In booking fray, ‘wolf-pack’ mentality aids indies
In booking fray, ‘wolf-pack’ mentality aids indies
24 OCTOBER 2018 12:17 PM

Speakers on a panel at the recent Direct Booking Summit in Dallas shared strategies for independent hotels competing against brands and negotiating with OTAs for guests.

DALLAS—Independent doesn’t have to mean alone.

On a distribution playing field which pits independent hotels against brands and includes sometimes-tense negotiation with online travel agencies, there can be strength in numbers, speakers said on a panel at the Direct Booking Summit this October.

“As independents, it’s important that we talk to one another and have a relationship,” said Gary Hawkins, VP of revenue strategy at Sydell Group, which creates and manages independent and boutique hotels that include NoMads in New York and Los Angeles; The LINE in Los Angeles, D.C. and Austin; Freehand in Miami, Chicago, Los Angeles and New York; and The Ned in London.

He called it “a wolf-pack mentality,” because “if we’re out on our own and we get separated from the pack, we’re going to get picked off.”

That’s particularly true in negotiating contracts with OTAs, Hawkins said.

“Compared to bigger brands, one of the biggest disadvantages is leverage power against OTAs,” he said. “My opinion is the relationship with OTAs has never been more tense. More trust has been eroded by shady tactics, from breaking parity to basic, uncoupling of package rates being sold independently to members-only rates.”

Through an ongoing dialogue with other independents, hoteliers can resist “being bullied into accepting these contracts … and collectively can bargain,” he said. “Expedia is not going to turn off an entire market.”

Channels and content
Emerging as another competitive edge right now is the availability of Airbnb as a distribution platform for boutique hotels, speakers said.

“There’s a lot we can learn from Airbnb,” said Carlos Aquino, VP of sales and business development at Tafer Hotels & Resorts, which manages independent luxury resorts in Mexico.

“How they’ve positioned themselves is how independent hotels should. We look at Airbnb as an inspiration rather than a threat.”

Hawkins said Sydell Group sees advantages to listing its properties on Airbnb, including a smaller commission rate than what is typical on OTAs and a platform which reaches the specific and ideal segment of guest for those properties.

“We do a lot of revenue through Airbnb with our hotels. As they get into hotel distribution, my thought is, ‘Welcome,’” he said.

Ultimately, independent hotels win bookings by having a clear value proposition and targeting and communicating that to the right guests, said Marissa Brady, director of hotel direct digital marketing at The Leading Hotels of the World, a collection of more than 400 independent luxury hotels in more than 80 countries.

“Guests are craving the experiences on property with the content we provide,” she said. “We have to be authentic to what our guests are looking for and deliver content experiences, which we can better enable without the red tape of a brand.”

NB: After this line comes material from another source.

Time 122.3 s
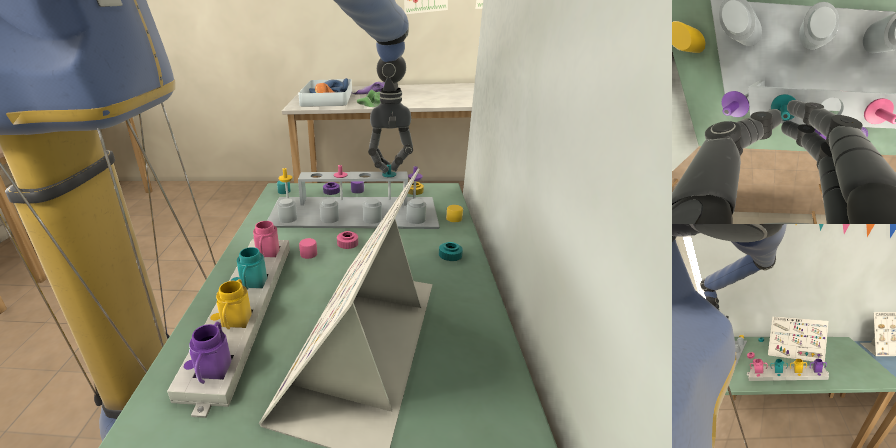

Social media is an important channel for communicating that value, because it can be very visual, Hawkins said.

In all marketing efforts, it’s just as important to know who your customers aren’t as it is to know who they are, he said.

For example, he said, his company knows that big corporate groups are more likely to negotiate and ultimately book with the bigger brands. So the hotels in Sydell’s portfolio go after “smaller, more creative” groups—such as those in the fashion and entertainment industry, and those looking to book incentive-type trips, he said.

Truly unique
The “little things” that make your hotel different add up, Aquino said. And if you’re able to “tie it to emotion and what people do with (those things), it starts resounding more,” he said. As guests engage on property, it’s more likely “they’re going to remember you,” he added.

But that uniqueness must be authentic; if it’s not, guests will sniff that out, Hawkins said.

An independent hotel’s creative approach has to be “reflective of the sensibilities of (its) particular city, and also not in a cheesy way,” he said.

For example, he said, tying The LINE Austin to local history and flavor was more than “putting guitars in every room and saying, ‘we’re authentic.’”

True authenticity is “respectful to the community, additive to the community,” he said.

“We’re developers as well, and (as developers), you want to be well-received by the community you’re in; otherwise, you’re in for a tough tenure in that market.”

Independent hoteliers particularly should focus more of their time and energy on these concerns, as opposed to other more systematic work, Hawkins said.

“For better or worse, independent hoteliers have to do the same job with way less resources. We wear multiple hats, but if you employ smart people who have understanding beyond the narrow scope of their job, you have the ability to have fewer silos and work together,” he said.

“It’s important to fight the temptation to spend all of our time poring over reports and extracting warehouse data. … Decisions should be data-based and scientific, but you can bite off more than you can chew.”